What factors should researchers consider when selecting TAF5L antibodies for specific applications?

Selecting the optimal TAF5L antibody requires careful consideration of several factors:

For challenging applications or novel experimental systems, preliminary validation with multiple antibodies targeting different epitopes is recommended to confirm specificity and optimize performance.

How do different TAF5L antibodies compare in terms of specificity and sensitivity?

Comparing TAF5L antibodies reveals important differences in specificity and sensitivity:

• Western blot performance:

  • AF6785 (Sheep polyclonal): Demonstrates specific detection at approximately 65 kDa in nuclear extracts from RPMI 8226, 293T, and U2OS cell lines; minimal background reported

  • ab172621 (Rabbit monoclonal): Shows strong, specific bands at 66 kDa in HT-29, HT-1080, Jurkat, and HeLa lysates; monoclonal nature may provide higher specificity

  • 19274-1-AP (Rabbit polyclonal): Positively detects TAF5L in Jurkat cells with observed molecular weight of 66 kDa

• Immunohistochemistry/Immunofluorescence specificity:

  • 19274-1-AP: Validated for IHC in human ovary cancer tissue; requires optimization of antigen retrieval methods

  • ab172621: Shows clear nuclear localization in immunofluorescence studies with HeLa cells

  • DF3046: Validated for IF/ICC applications, though specific performance metrics aren't provided in the search results

• Sensitivity considerations:

  • Nuclear extraction efficiency significantly impacts sensitivity for all antibodies

  • Recommended dilution ranges vary (1:500-1:3000 for 19274-1-AP in WB; 1:1000 for ab172621)

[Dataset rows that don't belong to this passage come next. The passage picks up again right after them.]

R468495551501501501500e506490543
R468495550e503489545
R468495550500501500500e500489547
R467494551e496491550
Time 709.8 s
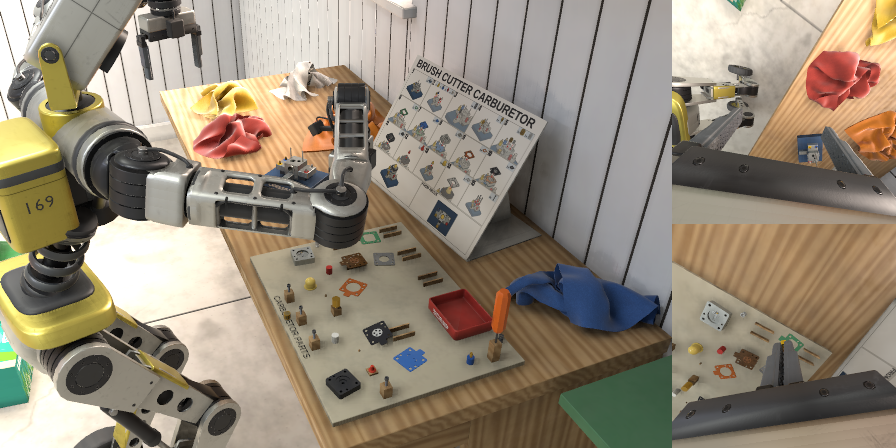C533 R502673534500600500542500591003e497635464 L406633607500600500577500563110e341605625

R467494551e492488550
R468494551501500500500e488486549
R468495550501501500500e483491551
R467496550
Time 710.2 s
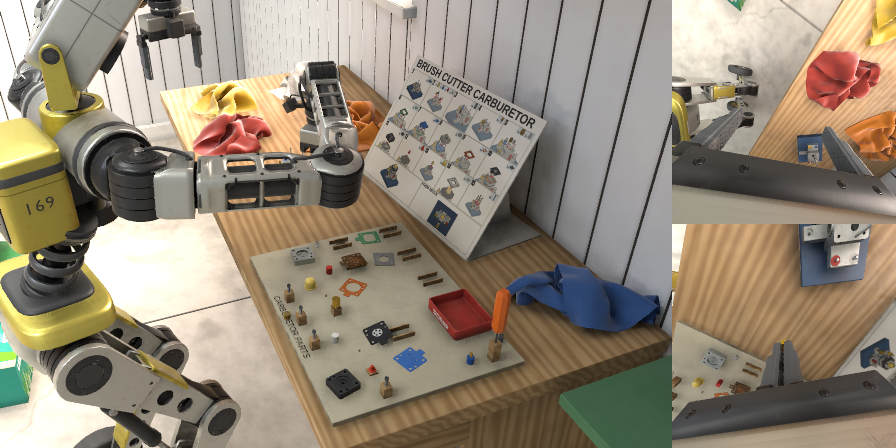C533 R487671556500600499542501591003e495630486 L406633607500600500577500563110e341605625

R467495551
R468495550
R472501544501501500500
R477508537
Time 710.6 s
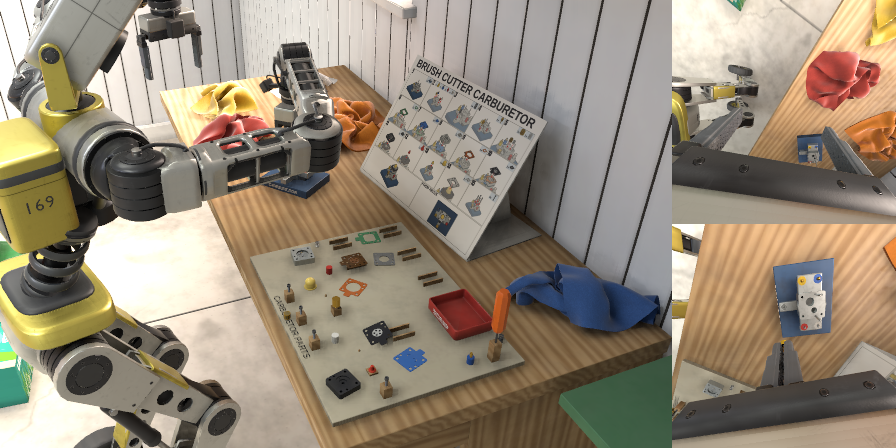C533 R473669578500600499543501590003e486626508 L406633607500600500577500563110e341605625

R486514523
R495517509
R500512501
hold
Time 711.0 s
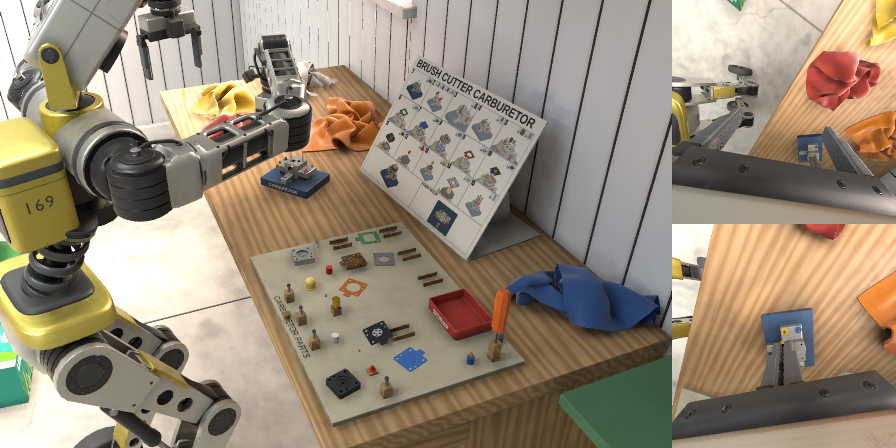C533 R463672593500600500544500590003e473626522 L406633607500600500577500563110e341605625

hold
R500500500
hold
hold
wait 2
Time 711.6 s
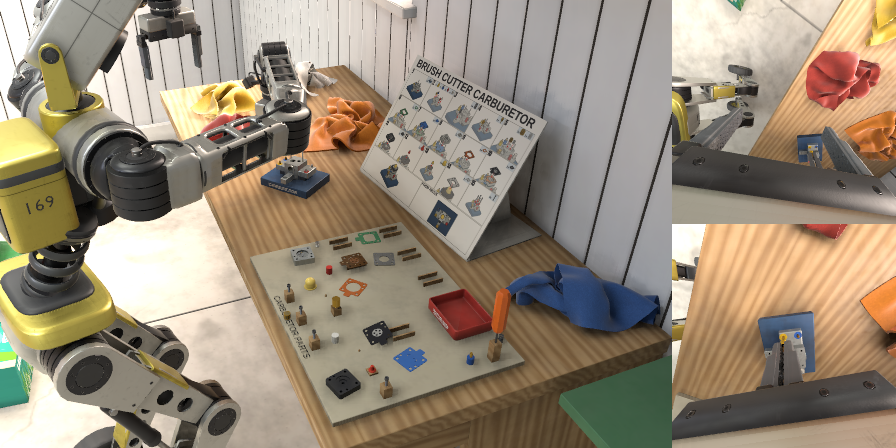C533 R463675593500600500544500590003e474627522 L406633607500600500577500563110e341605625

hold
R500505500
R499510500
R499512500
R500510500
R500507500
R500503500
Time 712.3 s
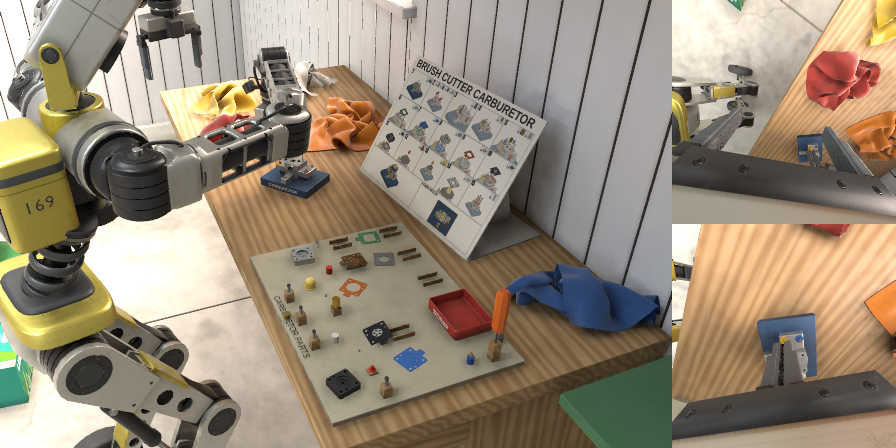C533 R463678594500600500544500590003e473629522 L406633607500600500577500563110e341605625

  • Subcellular fractionation enhances detection sensitivity for nuclear TAF5L

• Cross-reactivity assessment:

  • The presence of a potential splice variant (Val substitution for aa 325-589) may affect detection patterns

  • Antibodies targeting the N-terminal region (like AF6785, Met1-Tyr189) should detect all known isoforms

This comparative analysis helps researchers select the most appropriate antibody based on their specific experimental requirements and available biological materials.